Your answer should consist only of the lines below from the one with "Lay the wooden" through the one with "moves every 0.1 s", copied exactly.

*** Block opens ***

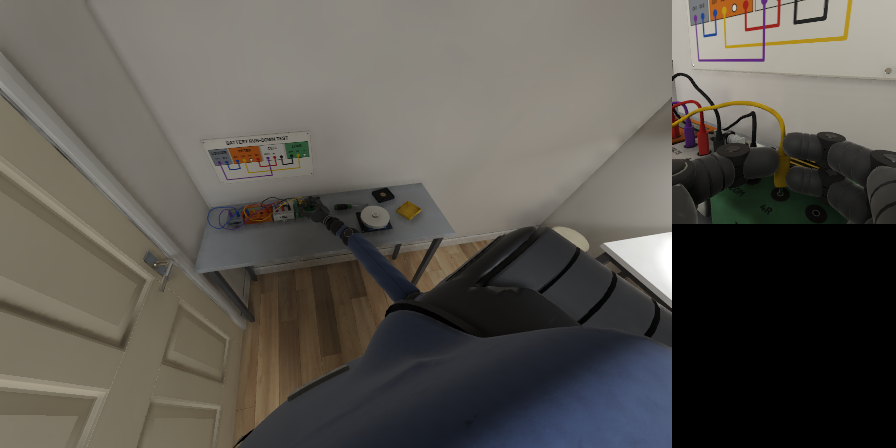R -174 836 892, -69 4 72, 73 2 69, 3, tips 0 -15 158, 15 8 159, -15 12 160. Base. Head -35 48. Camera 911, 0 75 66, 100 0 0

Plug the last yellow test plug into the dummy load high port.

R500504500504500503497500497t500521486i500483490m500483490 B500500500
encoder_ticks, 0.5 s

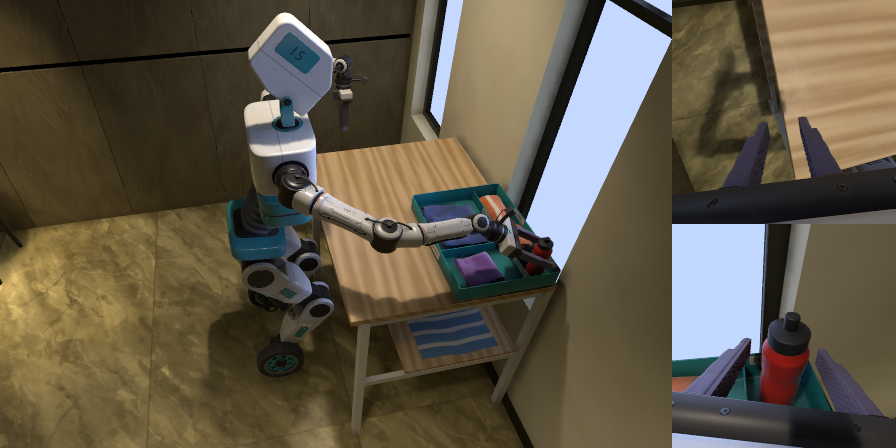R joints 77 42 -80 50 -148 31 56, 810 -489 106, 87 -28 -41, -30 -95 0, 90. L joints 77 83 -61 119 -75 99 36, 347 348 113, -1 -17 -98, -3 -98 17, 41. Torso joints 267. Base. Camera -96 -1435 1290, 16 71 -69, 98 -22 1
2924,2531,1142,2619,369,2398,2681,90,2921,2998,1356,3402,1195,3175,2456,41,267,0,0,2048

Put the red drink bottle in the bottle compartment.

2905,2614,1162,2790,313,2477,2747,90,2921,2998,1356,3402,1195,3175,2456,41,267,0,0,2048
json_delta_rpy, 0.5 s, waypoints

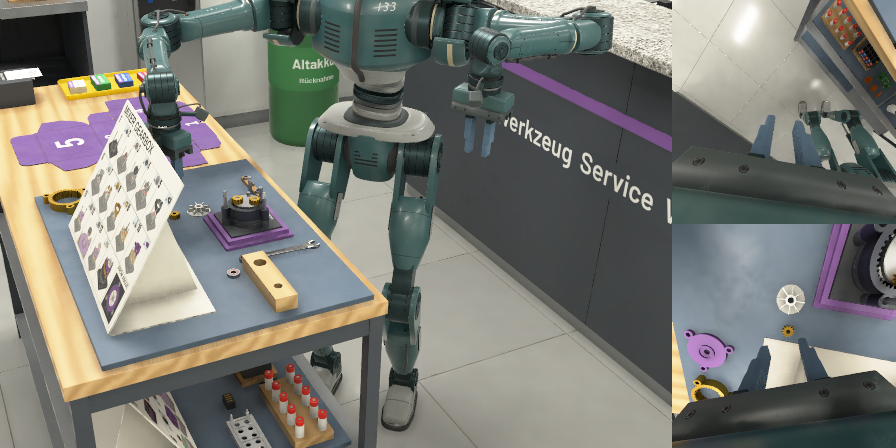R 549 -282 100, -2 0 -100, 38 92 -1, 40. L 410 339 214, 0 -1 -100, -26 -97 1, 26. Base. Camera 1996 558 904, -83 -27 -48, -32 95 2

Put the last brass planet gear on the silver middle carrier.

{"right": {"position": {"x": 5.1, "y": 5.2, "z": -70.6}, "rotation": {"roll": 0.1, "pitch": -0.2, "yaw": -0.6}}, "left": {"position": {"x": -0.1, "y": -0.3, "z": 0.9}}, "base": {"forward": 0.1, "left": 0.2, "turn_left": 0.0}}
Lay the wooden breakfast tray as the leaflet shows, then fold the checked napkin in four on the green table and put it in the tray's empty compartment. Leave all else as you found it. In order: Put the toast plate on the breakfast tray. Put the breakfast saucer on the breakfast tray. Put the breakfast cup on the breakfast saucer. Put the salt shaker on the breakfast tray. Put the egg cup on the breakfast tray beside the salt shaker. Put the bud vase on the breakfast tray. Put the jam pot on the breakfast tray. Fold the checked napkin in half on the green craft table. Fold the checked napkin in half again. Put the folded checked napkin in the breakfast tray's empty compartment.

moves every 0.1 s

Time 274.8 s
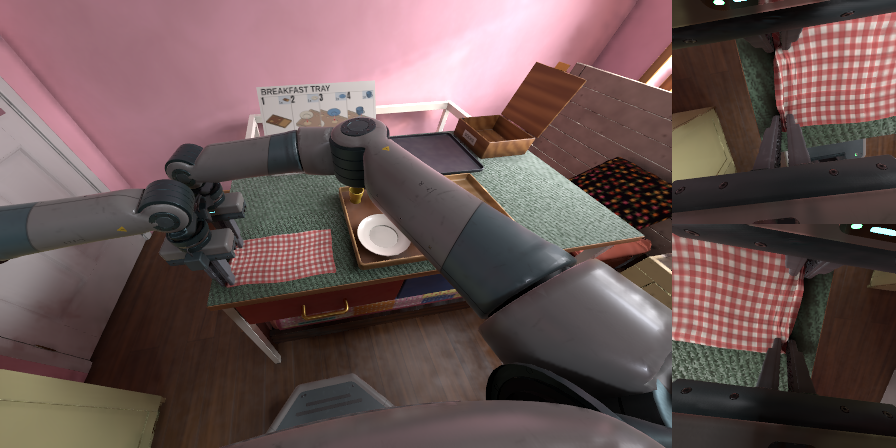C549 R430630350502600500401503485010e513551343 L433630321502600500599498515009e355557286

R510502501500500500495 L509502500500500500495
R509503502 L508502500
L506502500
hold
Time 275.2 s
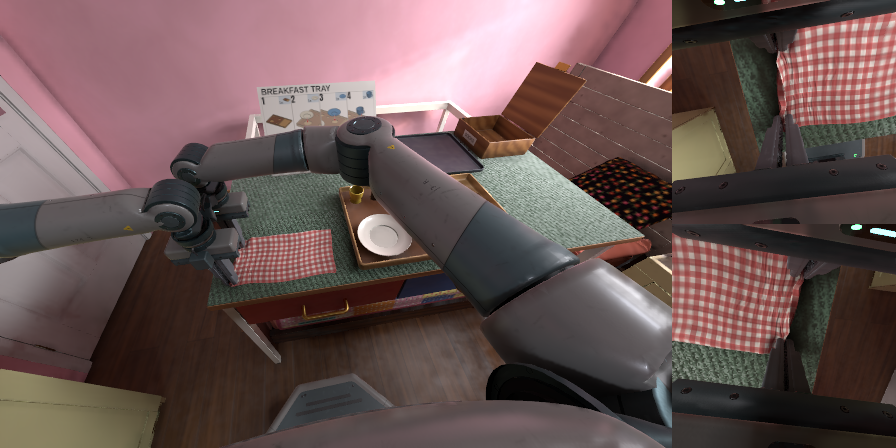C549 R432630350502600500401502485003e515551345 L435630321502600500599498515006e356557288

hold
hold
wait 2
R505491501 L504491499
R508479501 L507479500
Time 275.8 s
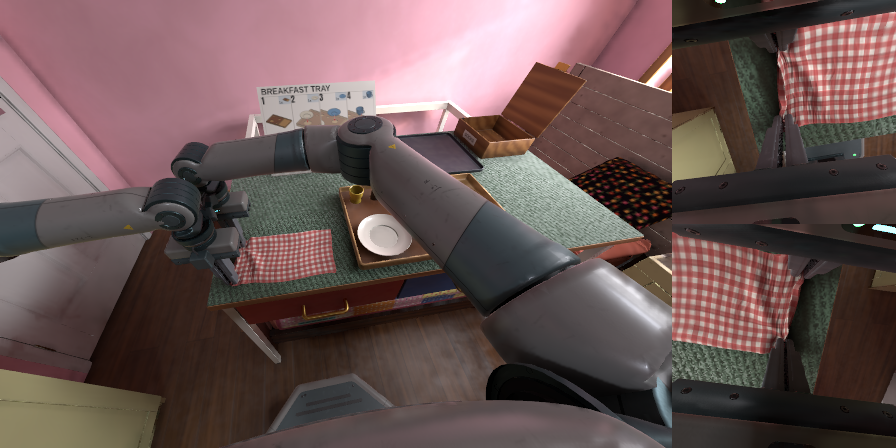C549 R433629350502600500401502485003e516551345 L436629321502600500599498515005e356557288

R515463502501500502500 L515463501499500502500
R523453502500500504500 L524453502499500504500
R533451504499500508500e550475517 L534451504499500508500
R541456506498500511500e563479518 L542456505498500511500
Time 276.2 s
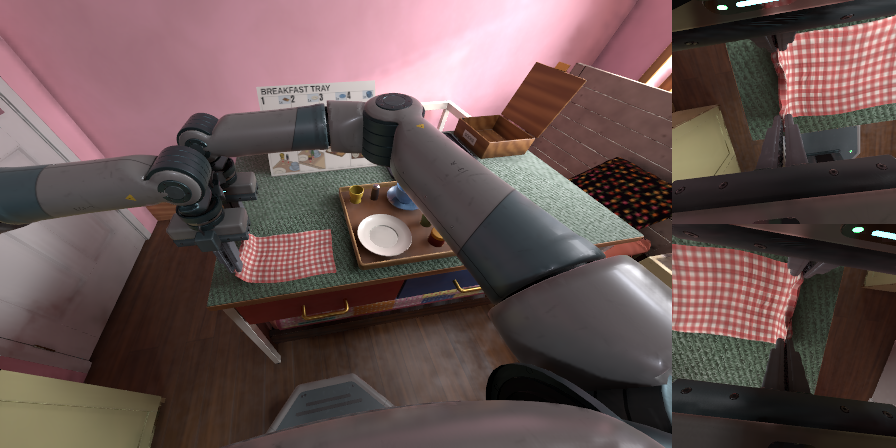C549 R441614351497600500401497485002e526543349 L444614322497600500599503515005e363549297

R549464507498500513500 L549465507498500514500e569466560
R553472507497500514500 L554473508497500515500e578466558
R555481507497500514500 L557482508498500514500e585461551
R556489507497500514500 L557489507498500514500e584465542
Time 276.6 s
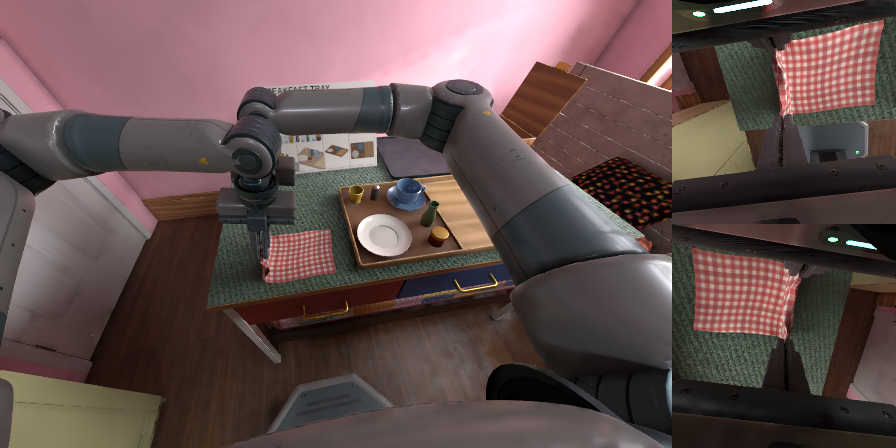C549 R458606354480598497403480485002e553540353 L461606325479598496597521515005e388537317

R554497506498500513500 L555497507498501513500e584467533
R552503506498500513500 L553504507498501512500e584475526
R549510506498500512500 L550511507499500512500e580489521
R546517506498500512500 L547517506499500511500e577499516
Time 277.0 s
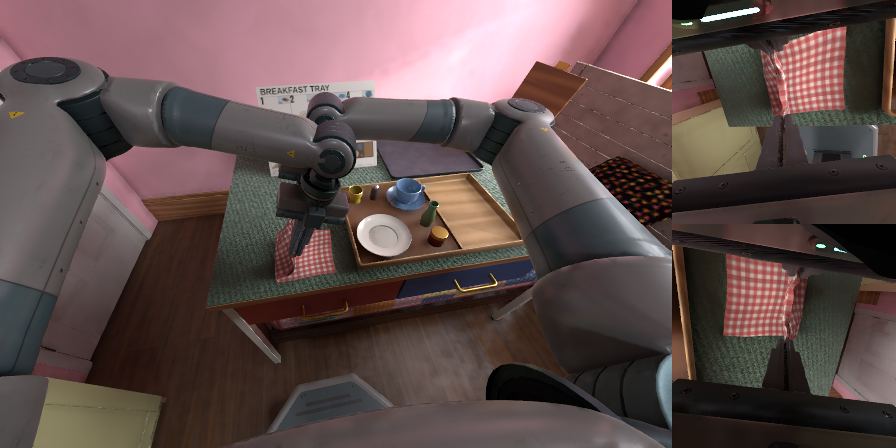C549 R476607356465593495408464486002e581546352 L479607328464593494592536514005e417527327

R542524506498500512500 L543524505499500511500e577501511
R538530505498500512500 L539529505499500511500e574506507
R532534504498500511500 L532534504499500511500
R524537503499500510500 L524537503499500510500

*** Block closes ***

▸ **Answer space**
Lay the wooden breakfast tray as the leaflet shows, then fold the checked napkin in four on the green table and put it in the tray's empty compartment. Leave all else as you found it. In order: Put the toast plate on the breakfast tray. Put the breakfast saucer on the breakfast tray. Put the breakfast cup on the breakfast saucer. Put the salt shaker on the breakfast tray. Put the egg cup on the breakfast tray beside the salt shaker. Put the bud vase on the breakfast tray. Put the jam pot on the breakfast tray. Fold the checked napkin in half on the green craft table. Fold the checked napkin in half again. Put the folded checked napkin in the breakfast tray's empty compartment.

moves every 0.1 s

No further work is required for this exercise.